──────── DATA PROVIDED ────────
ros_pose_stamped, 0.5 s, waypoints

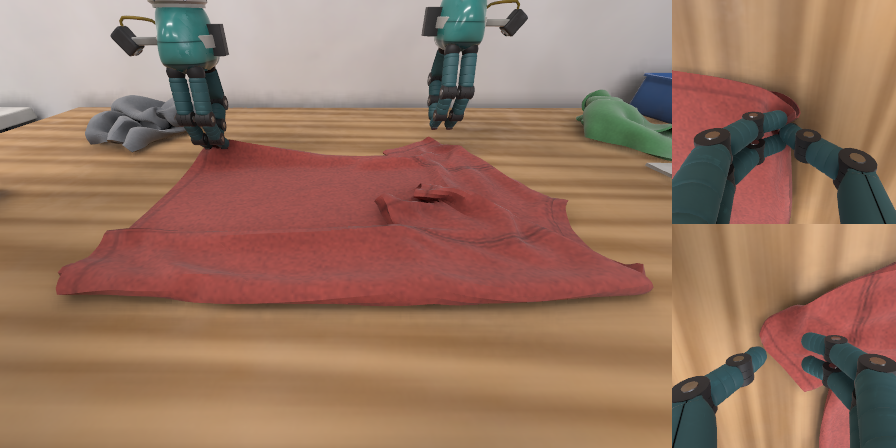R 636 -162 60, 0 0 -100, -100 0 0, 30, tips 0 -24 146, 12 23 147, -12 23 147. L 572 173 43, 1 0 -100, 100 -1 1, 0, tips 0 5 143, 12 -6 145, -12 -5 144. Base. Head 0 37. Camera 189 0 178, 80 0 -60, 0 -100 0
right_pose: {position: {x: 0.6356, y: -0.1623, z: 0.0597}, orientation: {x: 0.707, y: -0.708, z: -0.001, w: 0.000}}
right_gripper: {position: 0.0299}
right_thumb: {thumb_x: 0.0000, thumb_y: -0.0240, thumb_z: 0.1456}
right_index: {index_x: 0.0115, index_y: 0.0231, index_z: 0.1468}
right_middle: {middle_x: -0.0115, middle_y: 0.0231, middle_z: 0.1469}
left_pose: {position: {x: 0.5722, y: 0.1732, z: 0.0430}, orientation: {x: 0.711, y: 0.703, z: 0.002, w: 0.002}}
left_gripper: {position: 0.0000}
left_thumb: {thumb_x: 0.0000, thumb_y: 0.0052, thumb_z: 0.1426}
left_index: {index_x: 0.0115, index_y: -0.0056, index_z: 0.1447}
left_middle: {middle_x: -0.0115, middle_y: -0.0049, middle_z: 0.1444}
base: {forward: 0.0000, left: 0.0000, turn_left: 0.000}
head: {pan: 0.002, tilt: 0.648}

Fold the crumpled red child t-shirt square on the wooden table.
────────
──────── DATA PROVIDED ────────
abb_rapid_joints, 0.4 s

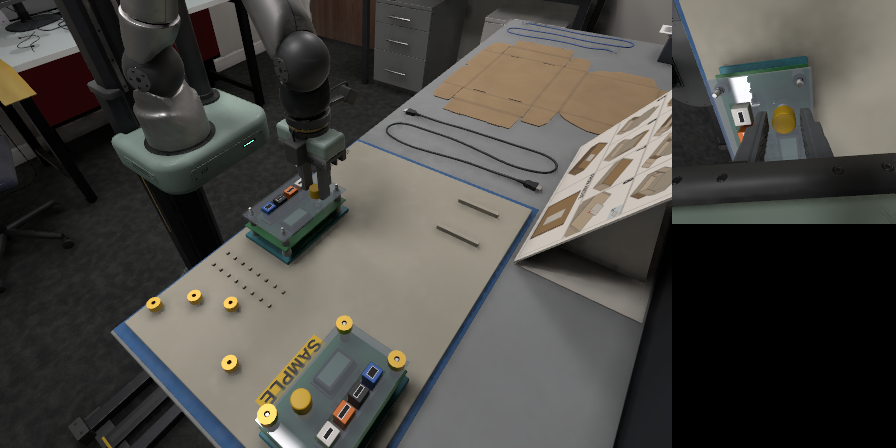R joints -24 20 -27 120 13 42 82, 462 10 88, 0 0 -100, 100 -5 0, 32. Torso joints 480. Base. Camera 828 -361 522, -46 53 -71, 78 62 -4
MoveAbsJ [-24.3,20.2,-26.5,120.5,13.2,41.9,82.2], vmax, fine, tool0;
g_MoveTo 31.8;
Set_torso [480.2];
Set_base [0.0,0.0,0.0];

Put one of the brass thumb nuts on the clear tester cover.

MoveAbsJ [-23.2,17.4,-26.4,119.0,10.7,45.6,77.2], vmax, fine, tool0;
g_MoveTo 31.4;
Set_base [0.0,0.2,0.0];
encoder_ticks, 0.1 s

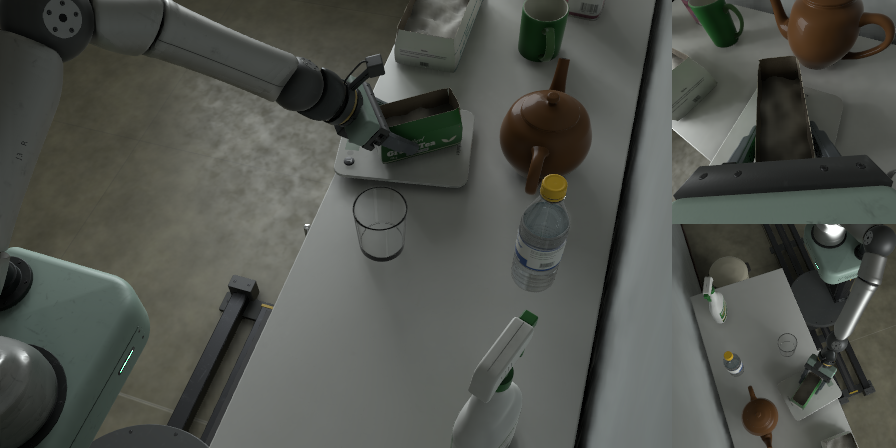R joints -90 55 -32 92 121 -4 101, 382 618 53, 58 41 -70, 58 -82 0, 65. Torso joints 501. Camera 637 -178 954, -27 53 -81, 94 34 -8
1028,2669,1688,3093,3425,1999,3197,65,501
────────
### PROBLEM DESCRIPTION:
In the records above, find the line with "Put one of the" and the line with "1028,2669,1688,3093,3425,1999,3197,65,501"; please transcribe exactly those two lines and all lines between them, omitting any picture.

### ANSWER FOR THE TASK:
Put one of the brass thumb nuts on the clear tester cover.

MoveAbsJ [-23.2,17.4,-26.4,119.0,10.7,45.6,77.2], vmax, fine, tool0;
g_MoveTo 31.4;
Set_base [0.0,0.2,0.0];
encoder_ticks, 0.1 s

R joints -90 55 -32 92 121 -4 101, 382 618 53, 58 41 -70, 58 -82 0, 65. Torso joints 501. Camera 637 -178 954, -27 53 -81, 94 34 -8
1028,2669,1688,3093,3425,1999,3197,65,501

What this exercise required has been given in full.